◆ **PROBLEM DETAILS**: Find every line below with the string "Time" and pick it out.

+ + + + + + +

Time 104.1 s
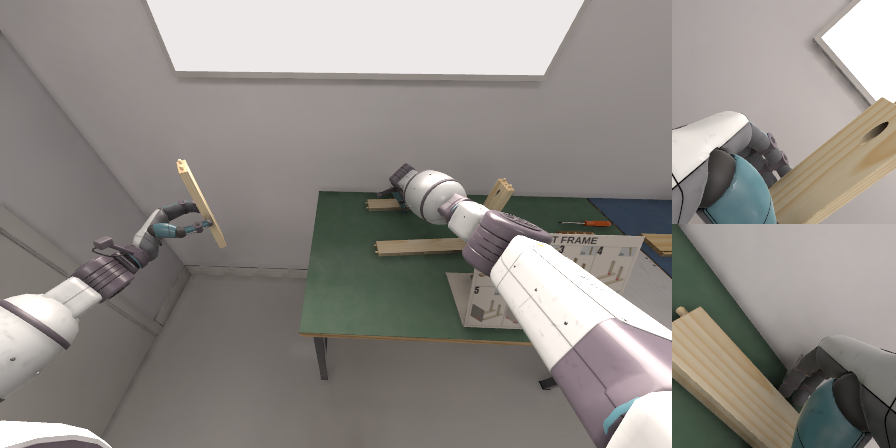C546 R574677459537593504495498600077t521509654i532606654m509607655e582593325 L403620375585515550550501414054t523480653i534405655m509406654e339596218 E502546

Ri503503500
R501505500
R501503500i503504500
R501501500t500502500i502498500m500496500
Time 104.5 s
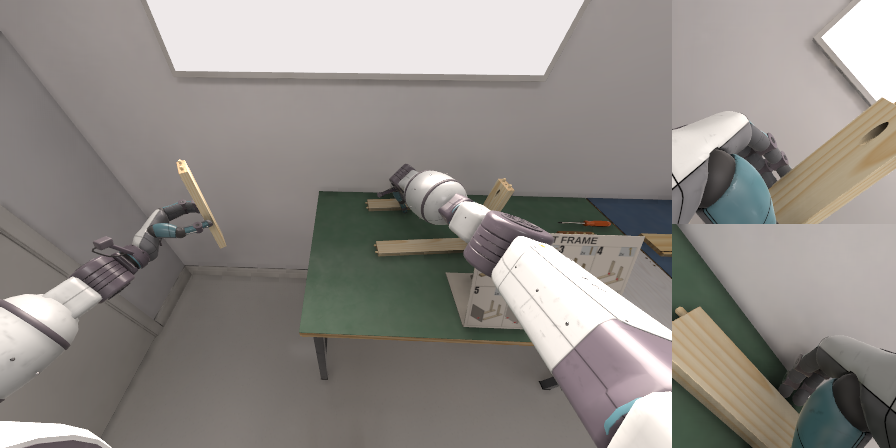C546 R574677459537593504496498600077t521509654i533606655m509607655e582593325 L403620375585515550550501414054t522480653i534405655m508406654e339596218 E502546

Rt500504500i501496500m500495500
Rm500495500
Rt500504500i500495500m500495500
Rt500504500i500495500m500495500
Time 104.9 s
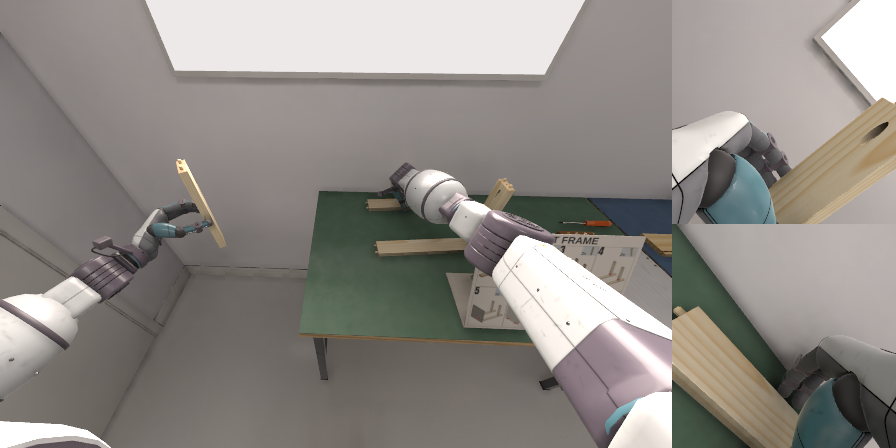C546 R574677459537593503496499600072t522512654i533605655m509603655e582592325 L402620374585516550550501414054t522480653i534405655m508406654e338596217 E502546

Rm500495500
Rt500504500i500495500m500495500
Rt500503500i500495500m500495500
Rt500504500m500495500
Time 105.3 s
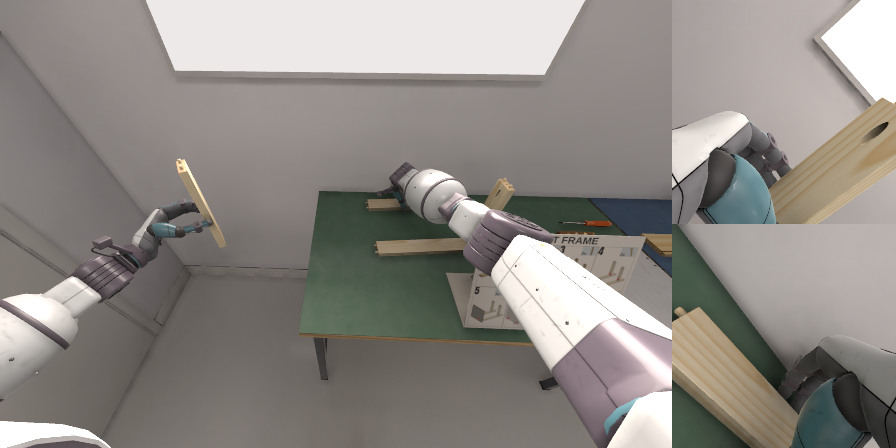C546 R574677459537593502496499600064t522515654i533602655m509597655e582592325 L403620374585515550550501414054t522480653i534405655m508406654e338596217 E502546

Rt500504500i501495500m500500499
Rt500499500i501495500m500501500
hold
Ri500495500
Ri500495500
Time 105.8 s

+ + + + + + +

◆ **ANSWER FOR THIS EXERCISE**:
Time 104.1 s
Time 104.5 s
Time 104.9 s
Time 105.3 s
Time 105.8 s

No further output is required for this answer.